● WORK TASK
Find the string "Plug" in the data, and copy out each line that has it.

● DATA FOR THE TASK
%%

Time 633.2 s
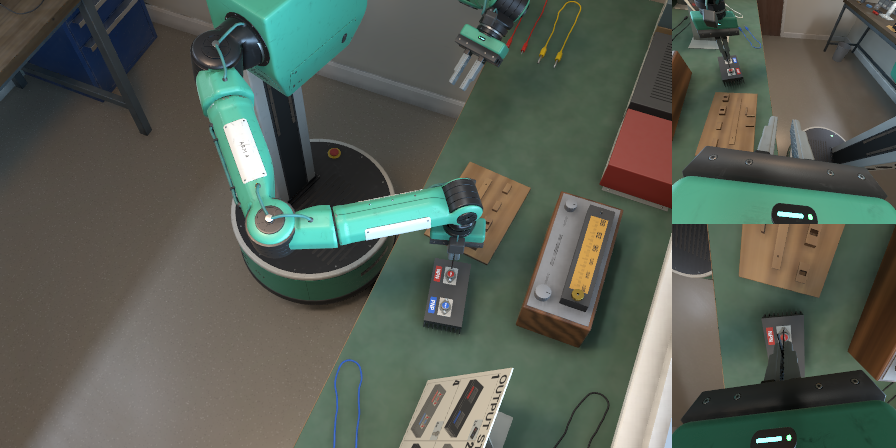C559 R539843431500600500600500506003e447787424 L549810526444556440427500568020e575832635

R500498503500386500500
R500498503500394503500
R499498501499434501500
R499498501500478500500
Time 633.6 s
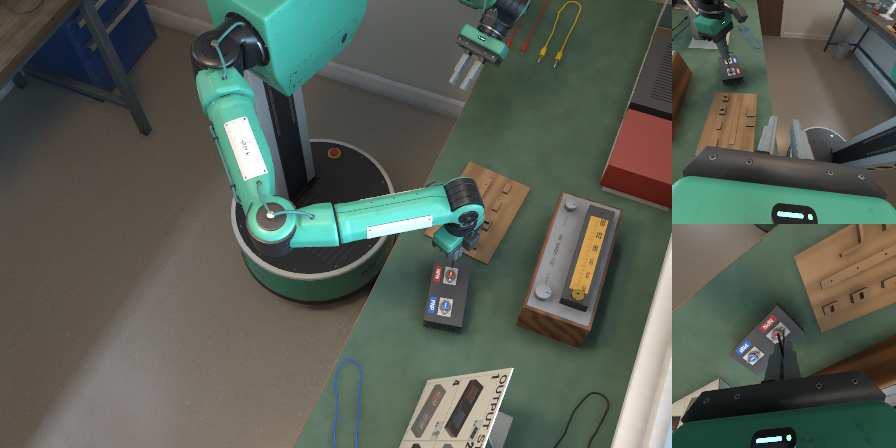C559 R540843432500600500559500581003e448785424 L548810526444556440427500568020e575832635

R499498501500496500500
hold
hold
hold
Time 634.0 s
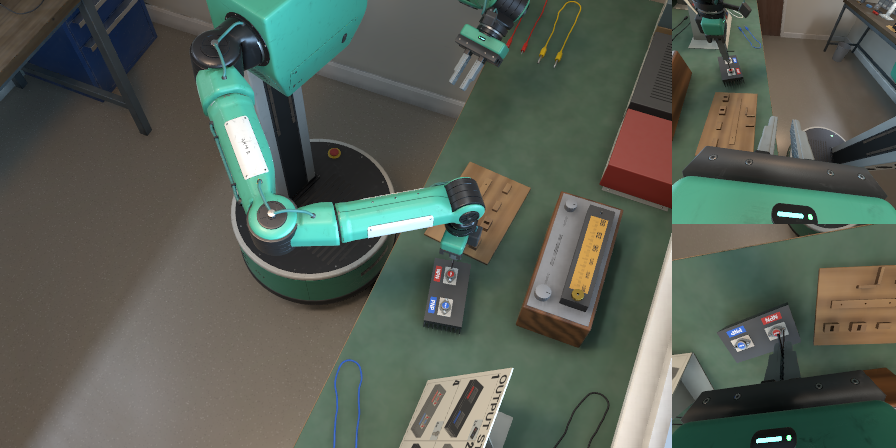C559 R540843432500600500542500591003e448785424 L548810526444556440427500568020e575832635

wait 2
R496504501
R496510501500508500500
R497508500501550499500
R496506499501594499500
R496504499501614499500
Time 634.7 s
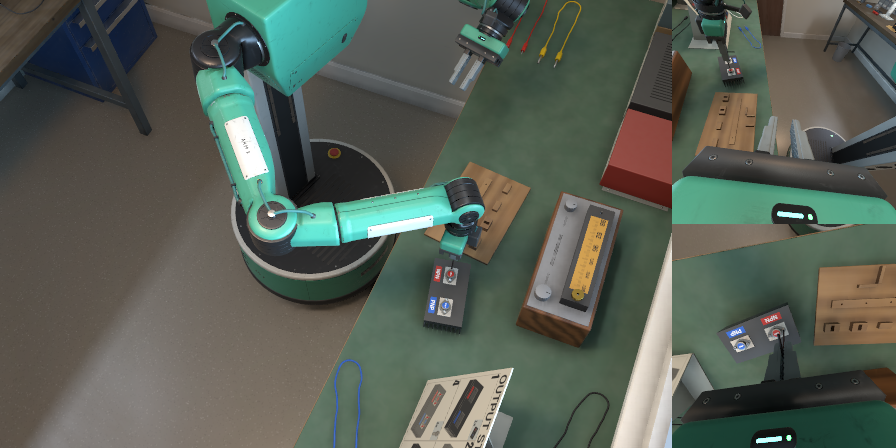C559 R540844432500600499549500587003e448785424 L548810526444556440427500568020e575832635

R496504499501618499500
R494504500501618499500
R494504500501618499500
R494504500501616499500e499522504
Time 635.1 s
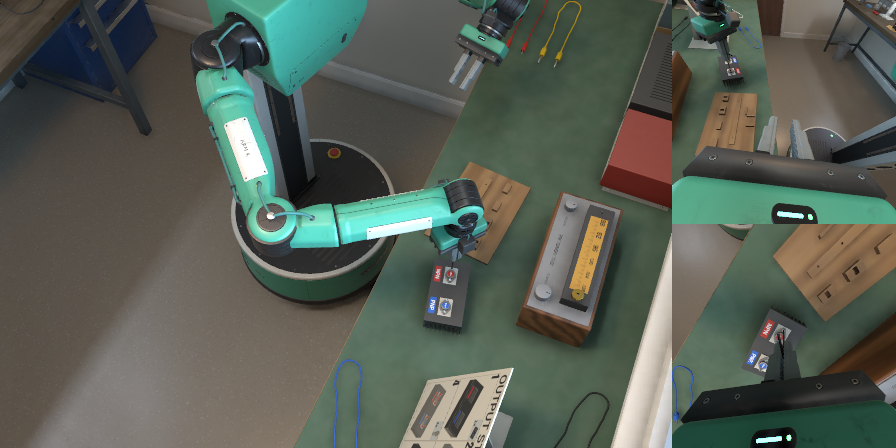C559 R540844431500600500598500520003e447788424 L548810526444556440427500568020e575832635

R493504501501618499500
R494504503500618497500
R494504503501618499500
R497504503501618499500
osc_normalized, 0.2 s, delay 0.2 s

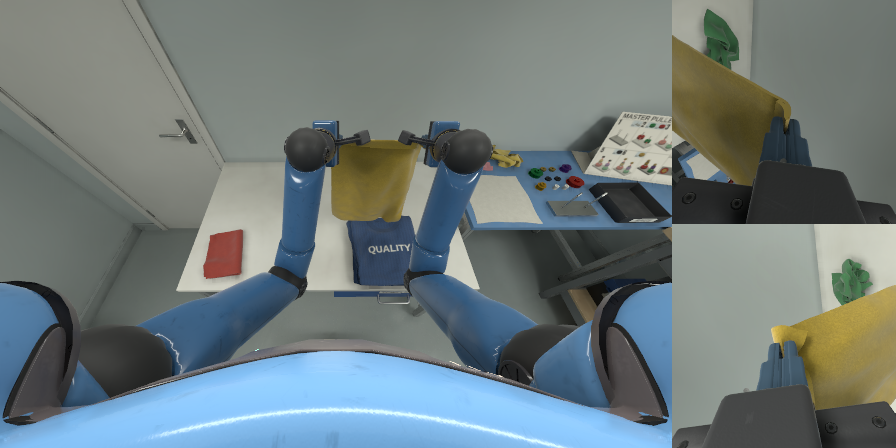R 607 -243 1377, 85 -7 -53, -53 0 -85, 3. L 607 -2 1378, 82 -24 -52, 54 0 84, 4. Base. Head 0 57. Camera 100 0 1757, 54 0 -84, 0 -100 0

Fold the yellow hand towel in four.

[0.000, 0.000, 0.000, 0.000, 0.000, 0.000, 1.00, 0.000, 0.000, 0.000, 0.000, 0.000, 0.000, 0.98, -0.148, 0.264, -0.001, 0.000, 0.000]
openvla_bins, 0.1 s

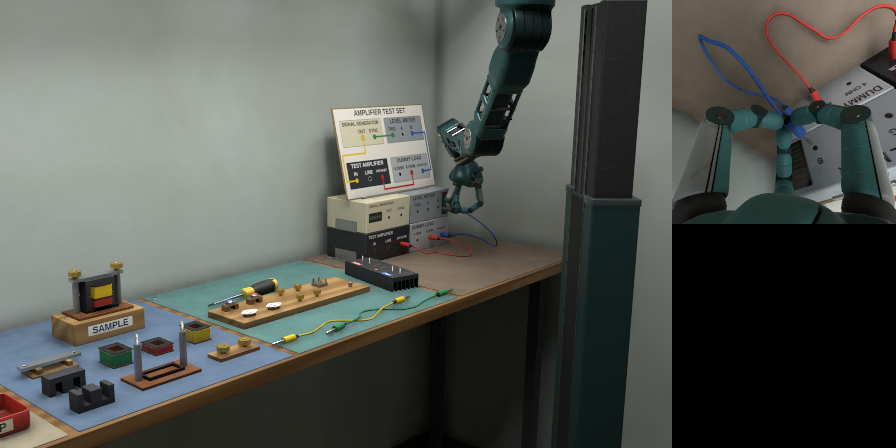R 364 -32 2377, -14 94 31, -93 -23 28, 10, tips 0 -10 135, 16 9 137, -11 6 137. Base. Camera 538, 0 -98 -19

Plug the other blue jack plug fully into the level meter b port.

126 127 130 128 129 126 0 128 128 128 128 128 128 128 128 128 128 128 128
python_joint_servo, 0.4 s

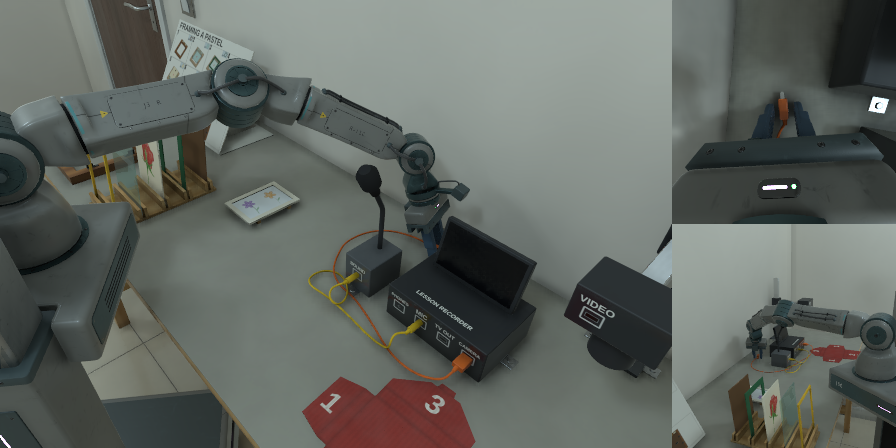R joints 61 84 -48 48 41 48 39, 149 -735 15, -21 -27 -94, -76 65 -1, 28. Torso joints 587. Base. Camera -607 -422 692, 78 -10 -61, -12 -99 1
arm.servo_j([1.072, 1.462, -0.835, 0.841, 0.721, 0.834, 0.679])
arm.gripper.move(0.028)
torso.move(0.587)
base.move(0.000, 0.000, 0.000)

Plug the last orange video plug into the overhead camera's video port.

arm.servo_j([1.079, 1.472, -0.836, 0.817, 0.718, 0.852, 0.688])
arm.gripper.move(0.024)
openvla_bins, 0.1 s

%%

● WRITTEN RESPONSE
Plug the other blue jack plug fully into the level meter b port.
Plug the last orange video plug into the overhead camera's video port.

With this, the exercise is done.